If $S = \{(x,y) : y = e^x\}$ was convex, the following relation holds
\begin{align}
&t y_1 + (1-t) y_2 = e^{t x_1 + (1-t) x_2} \tag{1}\\[2mm]
\Longleftrightarrow \quad & t e^{x_1} + (1-t) e^{x_2} – e^{t x_1 + (1-t) x_2} = 0 \tag{2}
\end{align}
for any $x_1, x_2 \in \mathbb{R}$, $x_1 \neq x_2$ and $t \in (0,1)$.
- Is my definition of convexity correct?
For $t=0.5$ (2) becomes
\begin{align}
&0.5(e^{x_1} + e^{x_2}) – e^{0.5(x_1 + x_2)} = 0 \tag{3}\\
\Longleftrightarrow \quad &e^{x_1} + e^{x_2} – 2e^{0.5(x_1 + x_2)} = 0 \tag{4}\\
\Longleftrightarrow \quad &(e^{0.5 x_1} – e^{0.5 x_2})^2 = 0 \tag{5}
\end{align}
where (5) is a contradiction (do you guys use any symbols for that matter?) and thus $S$ is not convex.

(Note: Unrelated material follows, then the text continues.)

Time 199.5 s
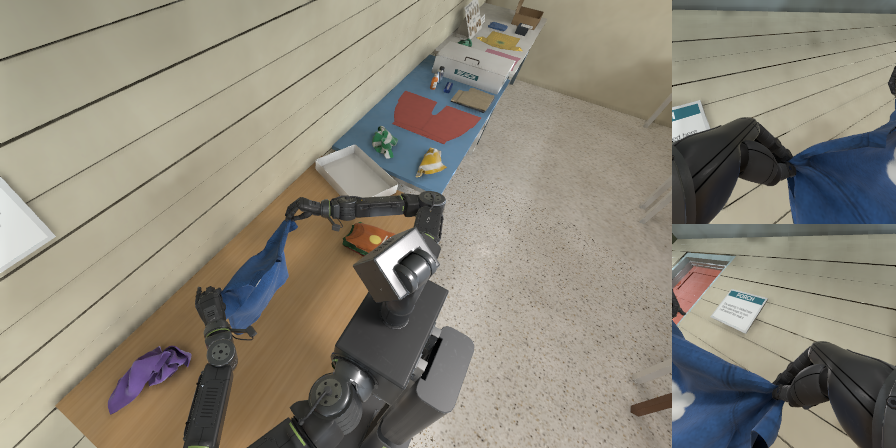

- Can we verify the statement in a general manner with $t$ being free?
Now show that $S' = \{(x,y) : y \geq e^x\}$ is convex. (5) then becomes
\begin{align}
(e^{0.5 x_1} – e^{0.5 x_2})^2 \geq 0 \tag{6}
\end{align}
which is true and thus $S'$ is convex. Again, I'd like to show this in a rather general way.
Edit
I added 'If it is not convex, give a counterexample.' to the title. I was just wondering if we can construct a general counterexample without specifying some values for $x_1,x_2,y_1,y_2$ and $t$.
Best Answer
It is not convex. $(-1,{1 \over e}), (1,e) \in S$, but ${1 \over 2} ((-1,{1 \over e})+ (1,e)) = (0, {1 \over 2}(e+{1 \over e})) \notin S$.
Suppose $(x_1,y_1),(x_2,y_2) \in S'$ and $\lambda \in [0,1]$. If $f(x) = e^x$ we see that $f''(x) >0$, hence $f$ is convex function. Then $e^{\lambda x_1+(1-\lambda) x_2} \le \lambda e^{x_1} + (1-\lambda) e^{x_2}$ and so we have $e^{\lambda x_1+(1-\lambda) x_2} \le \lambda e^{x_1} + (1-\lambda) e^{x_2} \le \lambda y_1+(1-\lambda) y_2$ and so we see that $({\lambda x_1+(1-\lambda) x_2}, (\lambda y_1+(1-\lambda) y_2)) \in S'$ and so $S'$ is convex.